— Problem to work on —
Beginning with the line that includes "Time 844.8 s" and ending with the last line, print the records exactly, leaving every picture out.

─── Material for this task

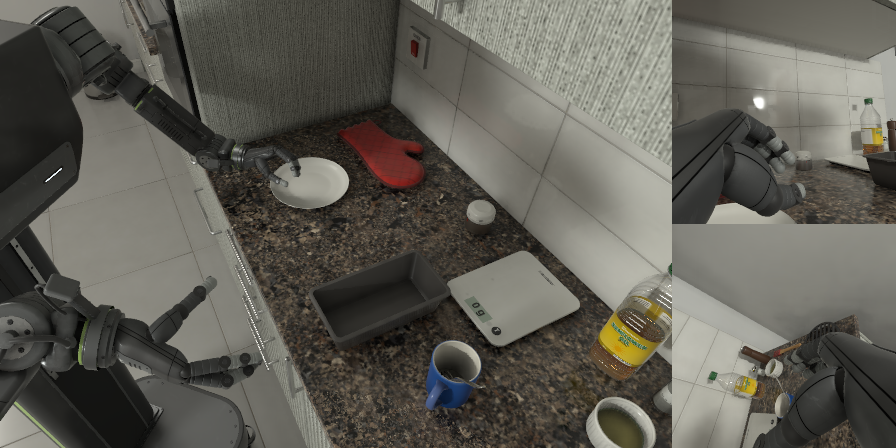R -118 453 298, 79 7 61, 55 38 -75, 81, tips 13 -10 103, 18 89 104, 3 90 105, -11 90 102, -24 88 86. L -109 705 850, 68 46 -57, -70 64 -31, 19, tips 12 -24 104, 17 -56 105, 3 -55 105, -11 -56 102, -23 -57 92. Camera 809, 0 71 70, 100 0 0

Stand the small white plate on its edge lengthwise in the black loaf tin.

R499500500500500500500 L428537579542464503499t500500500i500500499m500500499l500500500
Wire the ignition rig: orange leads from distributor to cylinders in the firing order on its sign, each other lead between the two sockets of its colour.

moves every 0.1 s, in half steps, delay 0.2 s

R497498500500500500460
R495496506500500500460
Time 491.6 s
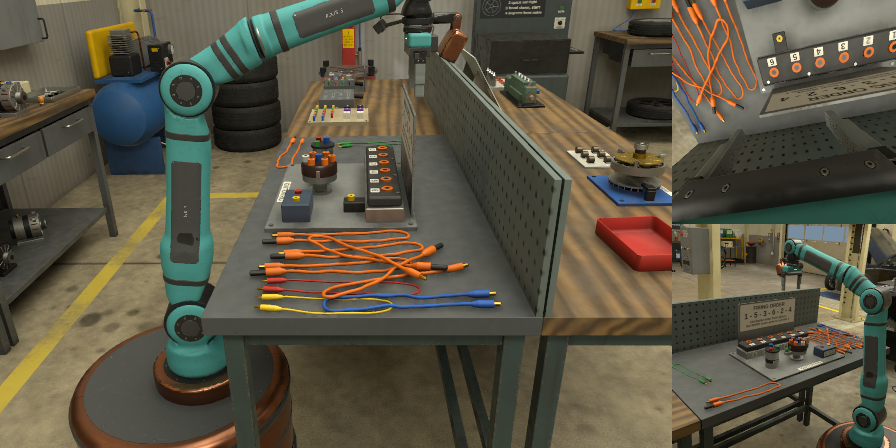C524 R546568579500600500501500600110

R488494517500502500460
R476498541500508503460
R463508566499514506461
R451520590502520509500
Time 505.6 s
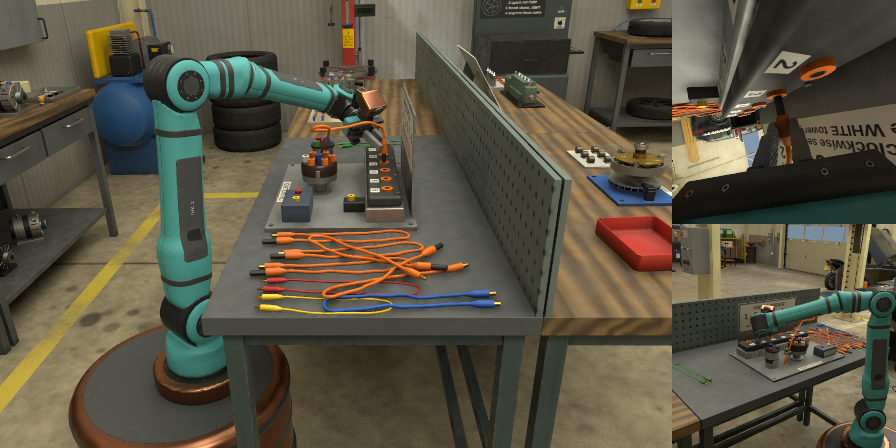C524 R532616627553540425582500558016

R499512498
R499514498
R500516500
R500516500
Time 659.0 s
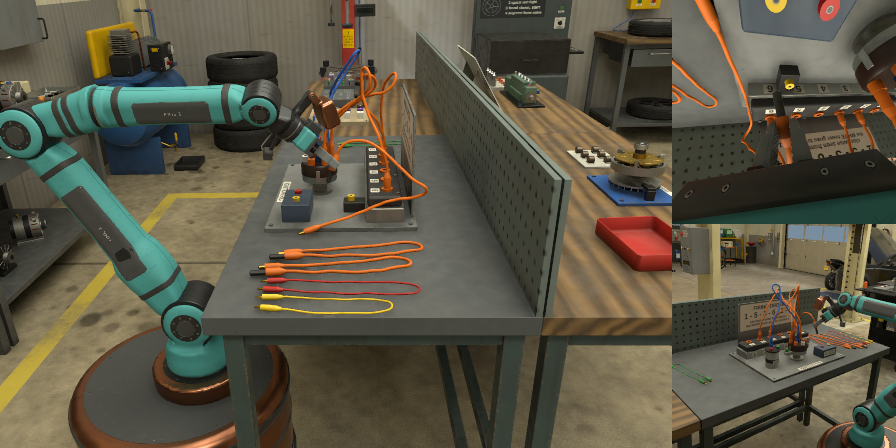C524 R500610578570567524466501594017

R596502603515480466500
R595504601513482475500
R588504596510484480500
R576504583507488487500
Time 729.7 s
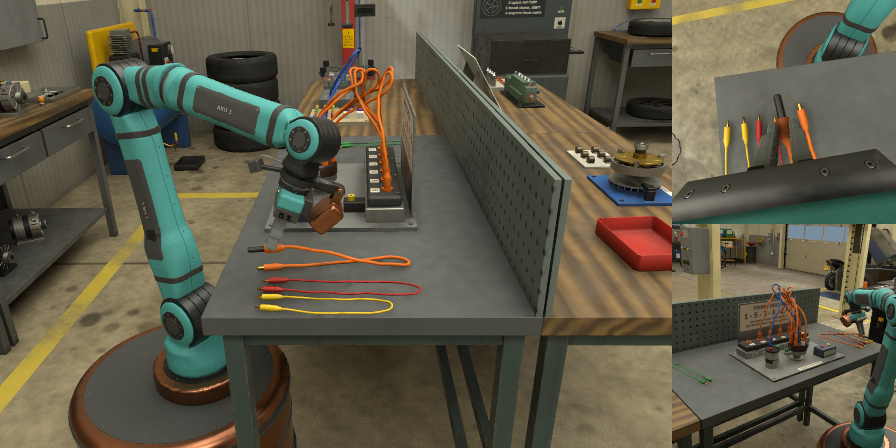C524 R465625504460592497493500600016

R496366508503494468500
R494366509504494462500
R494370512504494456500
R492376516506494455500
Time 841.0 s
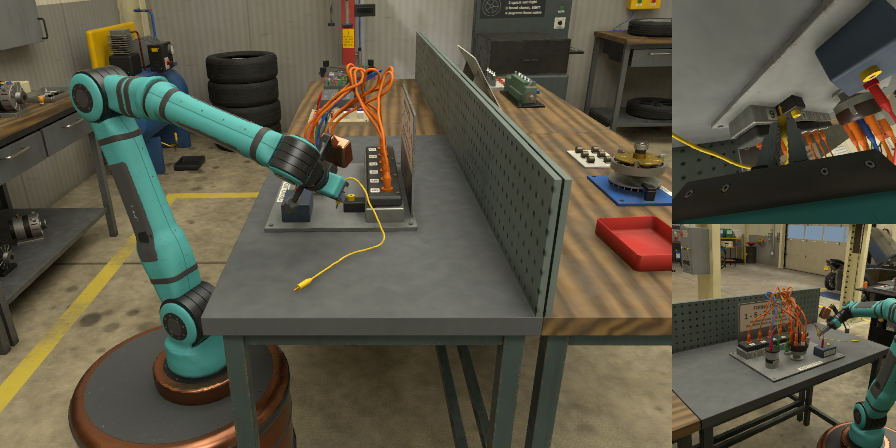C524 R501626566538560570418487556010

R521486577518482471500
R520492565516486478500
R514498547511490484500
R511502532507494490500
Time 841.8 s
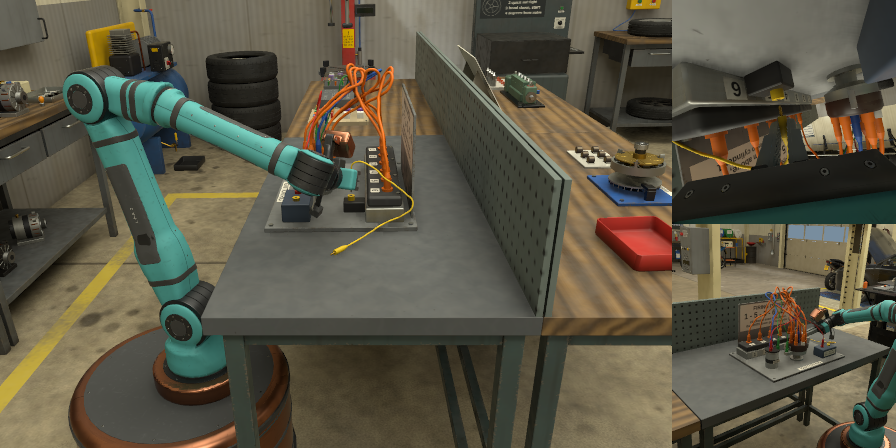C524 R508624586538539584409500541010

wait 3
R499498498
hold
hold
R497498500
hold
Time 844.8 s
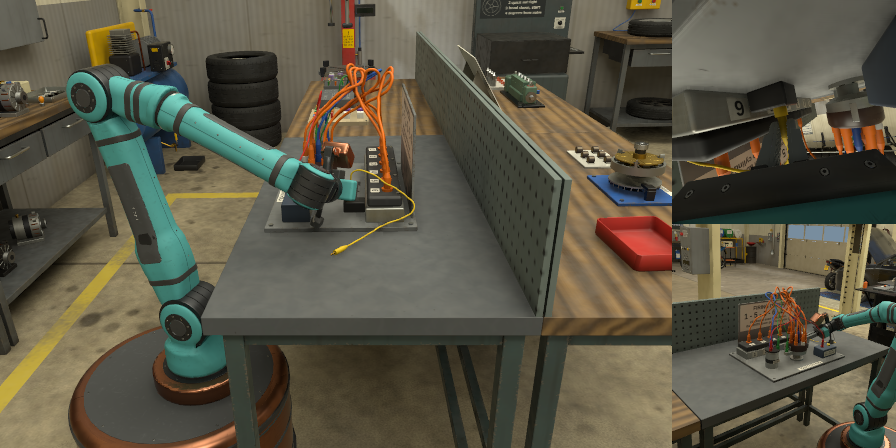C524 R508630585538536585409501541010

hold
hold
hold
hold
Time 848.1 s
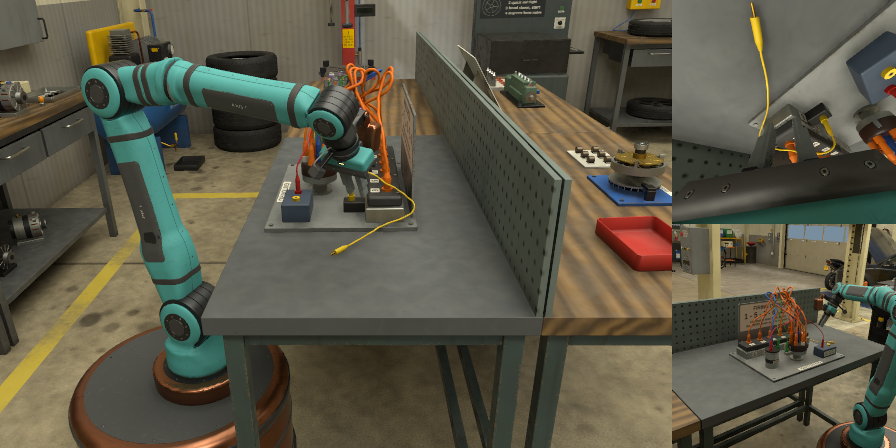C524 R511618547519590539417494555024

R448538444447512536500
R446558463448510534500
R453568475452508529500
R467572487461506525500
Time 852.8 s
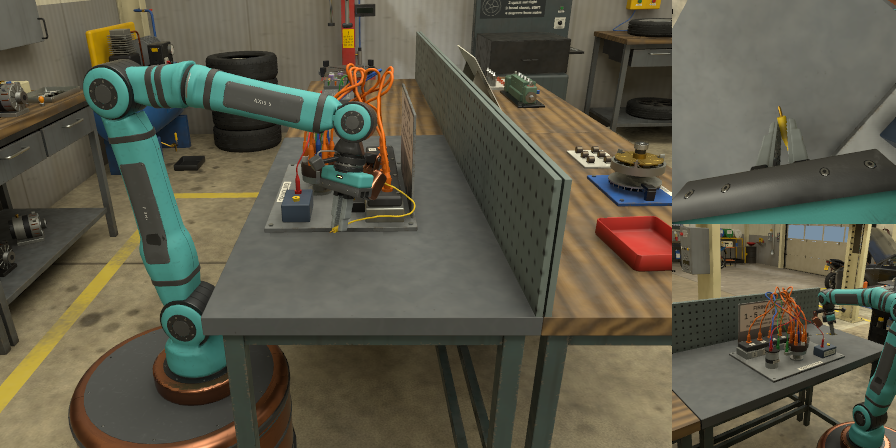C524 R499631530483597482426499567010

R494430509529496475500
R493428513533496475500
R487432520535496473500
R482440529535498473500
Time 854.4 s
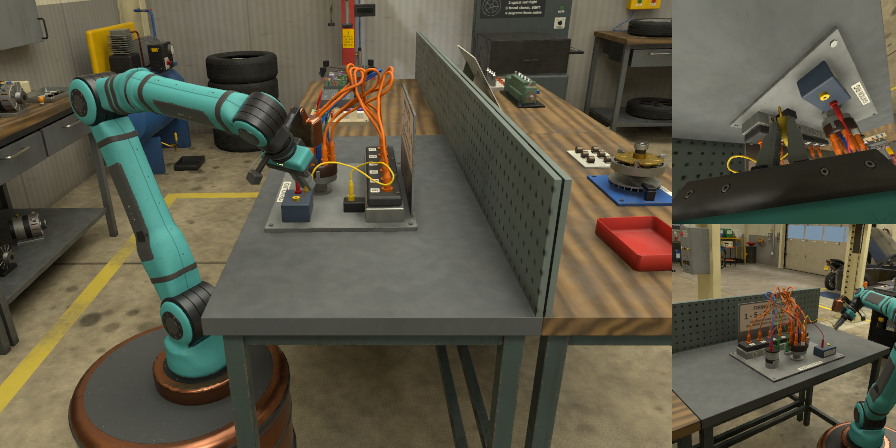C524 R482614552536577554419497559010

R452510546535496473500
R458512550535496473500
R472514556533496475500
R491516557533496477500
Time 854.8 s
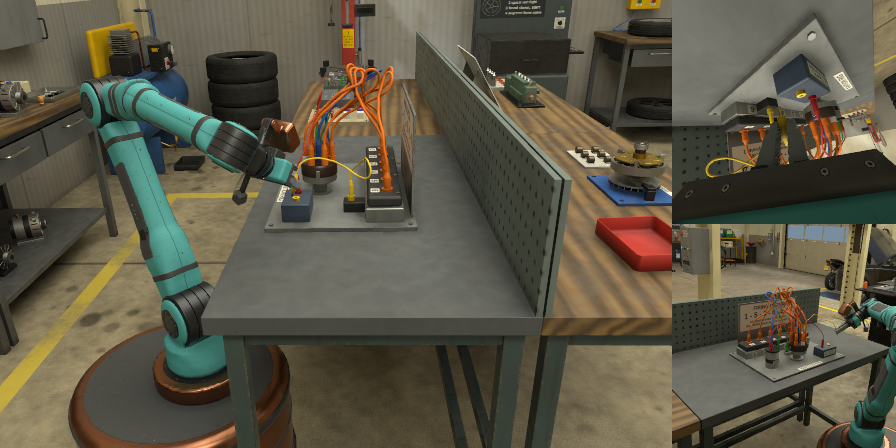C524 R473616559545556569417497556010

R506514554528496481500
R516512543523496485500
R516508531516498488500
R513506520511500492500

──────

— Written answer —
Time 844.8 s
C524 R508630585538536585409501541010

hold
hold
hold
hold
Time 848.1 s
C524 R511618547519590539417494555024

R448538444447512536500
R446558463448510534500
R453568475452508529500
R467572487461506525500
Time 852.8 s
C524 R499631530483597482426499567010

R494430509529496475500
R493428513533496475500
R487432520535496473500
R482440529535498473500
Time 854.4 s
C524 R482614552536577554419497559010

R452510546535496473500
R458512550535496473500
R472514556533496475500
R491516557533496477500
Time 854.8 s
C524 R473616559545556569417497556010

R506514554528496481500
R516512543523496485500
R516508531516498488500
R513506520511500492500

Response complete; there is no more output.